Clinical Research Directory

Use of High Dose Radiation Followed by Chemotherapy and Radiation to Treat Locally Advanced NSCLC

This is a single-arm, single-stage Phase II study designed to evaluate the 1-year PFS rate in subjects with locally-advanced NSCLC (stage II/III) and treated with Stereotactic Body Radiation Therapy (SBRT) followed by concurrent mediastinal chemoradiation with or without consolidation chemotherapy. A total of 60 subjects will be enrolled to this study over a 4 year accrual period.

Adding Certolizumab to Chemotherapy + Nivolumab in People Who Have Lung Cancer That Can Be Treated With Surgery

The purpose of the study is to explore adding the study drug certolizumab to standard chemotherapy as it may reduce the inflammation caused by the cancer and make the chemotherapy more effective in shrinking the cancer. This study will examine whether adding certolizumab to the usual treatment approach is better than, the same as, or worse than the usual approach alone.

Cardiotoxicity in Locally Advanced Lung Cancer Patients Treated With Chemoradiation Therapy

This observational cohort will evaluate the cardiovascular effects of chemoradiation used to treat locally advanced, non-small cell lung cancer. Patients will be enrolled prior to the start of therapy and followed during and for at least 2 years after therapy with echocardiograms, nuclear stress tests, blood sampling, and quality of life surveys.

Bovine Reinforcement in Stomach, Colorectal and Lung Operation

The primary purpose of this prospective, randomized multicenter center study is to evaluate and compare the outcomes of stomach,colorectal and lung anastomoses reinforced with a bioabsorbable staple line reinforcement material compared with standard non-reinforced techniques with respect to the incidence of postoperative hemorrage rate, anastomotic leakage, if applicable.

Clinical Validation and Benchmarking of Top Performing ctDNA Diagnostics - Stage III NSCLC

Improving personalized cancer treatments and finding the best strategies to treat each patient relies on using new diagnostic technologies.
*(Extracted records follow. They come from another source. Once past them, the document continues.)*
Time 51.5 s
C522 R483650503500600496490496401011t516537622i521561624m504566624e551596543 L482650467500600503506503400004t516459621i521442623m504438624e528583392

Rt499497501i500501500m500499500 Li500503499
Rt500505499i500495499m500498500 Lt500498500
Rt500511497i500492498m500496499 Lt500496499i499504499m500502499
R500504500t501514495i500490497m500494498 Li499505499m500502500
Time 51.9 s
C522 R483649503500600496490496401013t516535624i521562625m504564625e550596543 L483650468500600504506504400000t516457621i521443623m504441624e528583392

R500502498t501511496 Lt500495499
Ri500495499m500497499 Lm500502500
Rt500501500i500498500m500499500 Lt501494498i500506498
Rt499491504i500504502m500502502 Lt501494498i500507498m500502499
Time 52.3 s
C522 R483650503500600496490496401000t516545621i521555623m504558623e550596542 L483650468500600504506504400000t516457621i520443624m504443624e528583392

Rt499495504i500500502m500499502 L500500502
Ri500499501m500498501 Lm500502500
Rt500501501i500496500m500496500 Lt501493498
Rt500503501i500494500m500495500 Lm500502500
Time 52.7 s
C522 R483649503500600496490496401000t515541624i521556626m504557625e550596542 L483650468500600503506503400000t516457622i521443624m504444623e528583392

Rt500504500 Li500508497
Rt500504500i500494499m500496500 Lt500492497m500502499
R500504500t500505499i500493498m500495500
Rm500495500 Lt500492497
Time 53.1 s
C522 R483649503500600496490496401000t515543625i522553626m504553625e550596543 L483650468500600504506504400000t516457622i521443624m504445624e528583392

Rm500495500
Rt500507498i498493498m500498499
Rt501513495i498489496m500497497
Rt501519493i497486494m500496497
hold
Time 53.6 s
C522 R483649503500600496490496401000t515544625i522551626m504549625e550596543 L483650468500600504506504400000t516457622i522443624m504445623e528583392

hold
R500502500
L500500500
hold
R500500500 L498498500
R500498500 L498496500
Currently, for non small cell lung cancer (NSCLC), the methods used to decide who gets additional post radical (surgery or definite chemo-radiotherapy) treatment are suboptimal. Some patients get too much treatment, while others do not get enough. There is a new way to explore if there is any cancer left in a patient's body using circulating tumor DNA (ctDNA) detected in blood samples. This can help decide who needs more treatment. Even though many tests have been developed, it has yet to be determined which test performs best at relevant time points. The GUIDE.MRD consortium is a group of experts, including scientists, technology, and pharmaceutical companies. The consortium is working on creating a reliable standard for the ctDNA tests, validating their clinical utility, and collecting data to help decide on the best treatment for each patient. GUIDE.MRD-03-NSCLC is a part of the GUIDE.MRD project.

Neoadjuvant Umbrella Trial for Patients With Unresectable Stage III NSCLC Harboring Rare Mutations.

This umbrella trial directed by next generation sequencing (NGS) includes patients with treatment-naive unresectable stage III non-small-cell lung cancer (NSCLC). The aim of the umbrella study is to evaluate the efficacy of induction NGS-directed targeted therapies followed by surgery for stage III NSCLC patients whose tumor harbors a rare mutation.

Neoadjuvant IBI308, Bevacizumab, Plus Pemetrexed and Carboplatin Followed by Surgery in Unresectable Stage III NSCLC

The purpose of this study is to studying neoadjuvant IBI308, bevacizumab, plus pemetrexed and carboplatin followed by surgery to see how well it works in treating patients with unresectable stage III non-small cell lung cancer.

COr Loco-regional Advanced Lung Cancer Treated With Chemo-radiotherapy (COLA)

Patients with loco-regional NSCLC planned for curative treatment with chemoradiotherapy will be invited to participate in a prospective study; besides routine treatment, the patients will be followed with an ECG and cardiac MR for at least two years after radiotherapy treatment.